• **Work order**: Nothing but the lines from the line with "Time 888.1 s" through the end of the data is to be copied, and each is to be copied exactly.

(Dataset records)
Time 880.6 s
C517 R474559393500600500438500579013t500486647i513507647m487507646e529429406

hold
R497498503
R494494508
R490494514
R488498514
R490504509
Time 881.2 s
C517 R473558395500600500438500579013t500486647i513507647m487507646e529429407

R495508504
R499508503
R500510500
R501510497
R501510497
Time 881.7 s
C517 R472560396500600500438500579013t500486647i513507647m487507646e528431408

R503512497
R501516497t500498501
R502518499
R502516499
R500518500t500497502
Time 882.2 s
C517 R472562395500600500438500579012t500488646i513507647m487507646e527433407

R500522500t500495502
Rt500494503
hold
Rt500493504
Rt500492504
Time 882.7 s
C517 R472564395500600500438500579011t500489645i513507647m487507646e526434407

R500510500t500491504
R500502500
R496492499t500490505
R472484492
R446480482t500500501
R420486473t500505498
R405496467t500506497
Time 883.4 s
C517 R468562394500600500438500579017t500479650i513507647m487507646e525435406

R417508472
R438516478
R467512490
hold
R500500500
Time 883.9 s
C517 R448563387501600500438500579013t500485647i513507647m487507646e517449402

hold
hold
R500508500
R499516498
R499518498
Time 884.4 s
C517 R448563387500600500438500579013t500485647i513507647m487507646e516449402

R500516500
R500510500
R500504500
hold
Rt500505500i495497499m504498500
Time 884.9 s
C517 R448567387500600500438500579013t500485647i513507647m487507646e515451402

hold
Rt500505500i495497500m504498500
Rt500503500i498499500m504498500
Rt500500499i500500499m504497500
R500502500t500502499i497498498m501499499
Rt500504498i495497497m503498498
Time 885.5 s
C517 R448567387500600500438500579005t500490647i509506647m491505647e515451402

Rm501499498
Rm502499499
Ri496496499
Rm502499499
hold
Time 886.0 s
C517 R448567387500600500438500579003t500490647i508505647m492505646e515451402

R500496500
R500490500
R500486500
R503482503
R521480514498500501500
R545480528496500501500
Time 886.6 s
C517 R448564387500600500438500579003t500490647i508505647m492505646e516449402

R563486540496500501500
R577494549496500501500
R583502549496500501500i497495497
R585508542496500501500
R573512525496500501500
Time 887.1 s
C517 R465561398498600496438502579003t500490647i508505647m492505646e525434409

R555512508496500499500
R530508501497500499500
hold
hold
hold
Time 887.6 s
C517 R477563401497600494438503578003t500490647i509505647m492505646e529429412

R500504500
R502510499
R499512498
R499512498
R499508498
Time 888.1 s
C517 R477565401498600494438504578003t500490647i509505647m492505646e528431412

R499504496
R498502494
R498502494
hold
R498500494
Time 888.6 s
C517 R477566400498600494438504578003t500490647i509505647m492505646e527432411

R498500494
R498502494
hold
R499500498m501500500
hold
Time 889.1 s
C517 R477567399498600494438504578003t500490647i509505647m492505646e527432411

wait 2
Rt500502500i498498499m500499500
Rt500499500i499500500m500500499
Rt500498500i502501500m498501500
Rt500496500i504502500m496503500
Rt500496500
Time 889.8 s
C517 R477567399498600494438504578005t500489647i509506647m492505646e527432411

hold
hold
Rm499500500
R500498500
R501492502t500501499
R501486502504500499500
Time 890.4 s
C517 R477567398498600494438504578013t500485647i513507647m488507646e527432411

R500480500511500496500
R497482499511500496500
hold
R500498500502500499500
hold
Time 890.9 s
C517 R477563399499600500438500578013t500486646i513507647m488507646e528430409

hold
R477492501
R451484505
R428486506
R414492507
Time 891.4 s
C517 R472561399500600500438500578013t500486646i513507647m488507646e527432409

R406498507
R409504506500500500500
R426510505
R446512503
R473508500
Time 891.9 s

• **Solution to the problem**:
Time 888.1 s
C517 R477565401498600494438504578003t500490647i509505647m492505646e528431412

R499504496
R498502494
R498502494
hold
R498500494
Time 888.6 s
C517 R477566400498600494438504578003t500490647i509505647m492505646e527432411

R498500494
R498502494
hold
R499500498m501500500
hold
Time 889.1 s
C517 R477567399498600494438504578003t500490647i509505647m492505646e527432411

wait 2
Rt500502500i498498499m500499500
Rt500499500i499500500m500500499
Rt500498500i502501500m498501500
Rt500496500i504502500m496503500
Rt500496500
Time 889.8 s
C517 R477567399498600494438504578005t500489647i509506647m492505646e527432411

hold
hold
Rm499500500
R500498500
R501492502t500501499
R501486502504500499500
Time 890.4 s
C517 R477567398498600494438504578013t500485647i513507647m488507646e527432411

R500480500511500496500
R497482499511500496500
hold
R500498500502500499500
hold
Time 890.9 s
C517 R477563399499600500438500578013t500486646i513507647m488507646e528430409

hold
R477492501
R451484505
R428486506
R414492507
Time 891.4 s
C517 R472561399500600500438500578013t500486646i513507647m488507646e527432409

R406498507
R409504506500500500500
R426510505
R446512503
R473508500
Time 891.9 s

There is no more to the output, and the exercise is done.